No mito de Hipomene e Atalanta, a jovem Atalanta é uma bela princesa, filha do rei de Ciros, que sempre foi a corredora mais veloz do reino. Ela era, porém, incentivada pelo pai a nunca casar-se, por ter sido profetizado a ele que o casamento seria sua ruína. Apesar disso, continuavam a surgir cada vez mais pretendentes, que a perseguiam ou pediam sua mão ao pai.
Ela era uma mulher muito bela e tinha um corpo bem cuidado por conta do hábito de correr mas, incentivada na vadiagem pelo próprio pai, passou a ter prazer em se esquivar dos homens, sendo fujona e sádica.
Costumava correr pelos campos e bosques, buscava sempre outras pessoas que quisessem apostar corrida com ela, mas logo se cansava, já que elas nunca eram boas o suficiente. Espelhava-se em Ártemis, deusa da caça, que tinha características masculinas de inclinação à guerra e tinha prazer em confundir e torturar os homens.
Um dia, cansada de ser perseguida por tantos homens que desejavam desposá-la, reclamou com o pai. Ele, atendendo ao pedido da filha de se ver livre disso, organizou uma corrida mortal: Todos os pretendentes deveriam competir com sua filha. Quem ganhasse, teria o direito de desposá-la; os demais seriam mortos.
Pois bem, apesar do risco, um número enorme de homens ainda assim se inscreveu para a corrida. No dia em questão, Atalanta observou seus oponentes e tomou a decisão de correr nua. Tirou o vestido que usava, passou um óleo por todo o corpo, se exibindo provocantemente e se preparando para a corrida. Isso fez com que ainda mais paspalhos se inscrevessem na corrida e fossem para a linha de largada, mas também atraiu a atenção do jovem Hipomene, que era juiz da prova. Ele decidiu que conquistaria aquela bela mulher para si.

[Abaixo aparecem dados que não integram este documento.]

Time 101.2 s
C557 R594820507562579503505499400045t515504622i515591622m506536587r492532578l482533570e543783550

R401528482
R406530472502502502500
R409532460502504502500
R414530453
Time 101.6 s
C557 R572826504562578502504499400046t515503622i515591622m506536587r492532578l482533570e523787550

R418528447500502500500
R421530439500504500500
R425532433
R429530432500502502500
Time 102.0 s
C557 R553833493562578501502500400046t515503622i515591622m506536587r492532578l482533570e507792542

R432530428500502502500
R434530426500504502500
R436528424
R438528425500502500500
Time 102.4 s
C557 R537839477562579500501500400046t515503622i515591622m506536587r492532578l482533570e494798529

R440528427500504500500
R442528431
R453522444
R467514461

Como era de se esperar, a grande maioria se atrapalhou logo na largada, tropeçando um por cima do outro. Ela tomou a dianteira e manteve a liderança da corrida durante todo o tempo, com poucos chegando a se aproximar dela durante todo o percurso. No fim, com um ato de sadismo ainda maior, sugeriu ao pai que ao invés de mortos os homens fossem capados. Porém, o pai recusou a “oferta” e ordenou que os homens fossem mortos na praça da cidade durante a noite. Atalanta já estava se vestindo quando Hipomene, ávido por conquistá-la, pulou da arquibancada onde se encontrava e se ajoelhou à frente dela, desafiando-na para uma corrida só entre os dois, tendo ele o mesmo destino dos demais homens caso perdesse.

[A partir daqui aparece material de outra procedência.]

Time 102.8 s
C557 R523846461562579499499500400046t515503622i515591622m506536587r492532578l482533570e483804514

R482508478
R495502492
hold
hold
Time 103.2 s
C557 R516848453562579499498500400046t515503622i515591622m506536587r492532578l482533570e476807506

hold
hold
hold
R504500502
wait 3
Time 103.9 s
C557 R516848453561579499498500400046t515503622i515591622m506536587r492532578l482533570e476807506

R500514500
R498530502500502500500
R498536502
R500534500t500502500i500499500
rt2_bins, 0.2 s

Ela ficou surpresa, embora o tenha tratado com certa arrogância de qualquer forma, aceitando o desafio por puro ego. Naquela noite, os demais foram todos mortos, num verdadeiro espetáculo para o povo, deixando Hipomene preocupado, pois não possuía nenhum trunfo para ganhar a corrida. Isso o fez correr ao templo de Afrodite, deusa do amor, para implorar por ajuda; Afrodite, que já estava irritada com a forma que Atalanta desperdiçava seus dotes femininos e afastava os homens, deu ao jovem três maçãs douradas, explicando como ele devia utilizá-las durante a corrida para ganhar.

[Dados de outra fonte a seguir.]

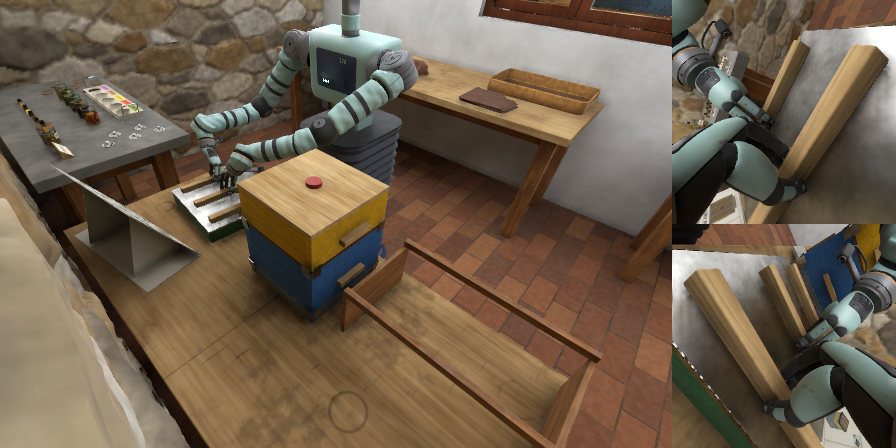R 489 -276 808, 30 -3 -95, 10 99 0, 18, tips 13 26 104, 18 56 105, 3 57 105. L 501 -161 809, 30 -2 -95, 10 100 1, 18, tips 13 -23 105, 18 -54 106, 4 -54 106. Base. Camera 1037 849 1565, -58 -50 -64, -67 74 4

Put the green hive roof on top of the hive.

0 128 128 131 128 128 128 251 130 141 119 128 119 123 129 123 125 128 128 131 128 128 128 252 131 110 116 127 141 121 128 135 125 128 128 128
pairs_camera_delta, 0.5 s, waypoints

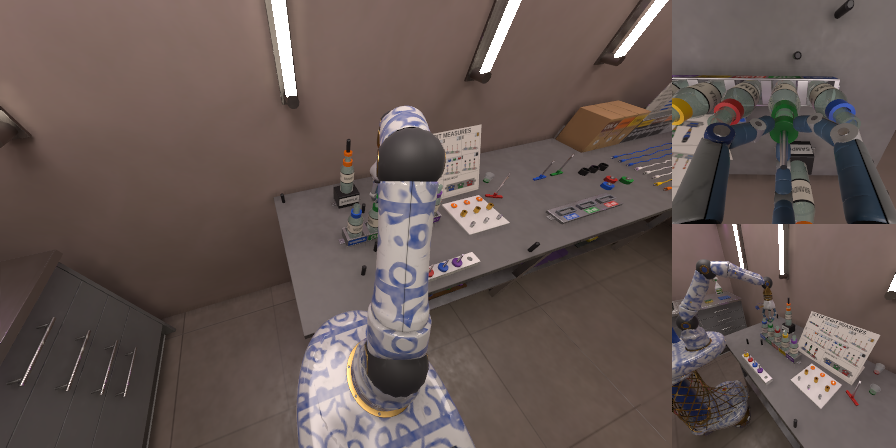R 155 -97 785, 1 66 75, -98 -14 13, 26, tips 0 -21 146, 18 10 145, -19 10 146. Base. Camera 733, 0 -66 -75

No dia marcado para o desafio, ela repetiu o mesmo que havia feito na primeira corrida: Se despiu, se exibiu e foi para a linha de largada. Ele preferiu correr vestido, pois guardou na roupa as maçãs que Afrodite havia lhe dado. Iniciada a corrida, por conta própria ele conseguiu ter força para acompanhá-la, mas nunca ultrapassá-la. Em determinado momento faltou o fôlego, e então começou a ficar para trás. Foi quando utilizou a primeira das três maçãs: A jogou a alguns metros de Atalanta, que irresistivelmente se abaixou para pegá-la assim que a viu, dando tempo para que ele a ultrapassasse. A vantagem, porém, não durou muito: Ela logo estava à frente mais uma vez, e ele teve que jogar a segunda maçã, da mesma forma. Teve o mesmo efeito.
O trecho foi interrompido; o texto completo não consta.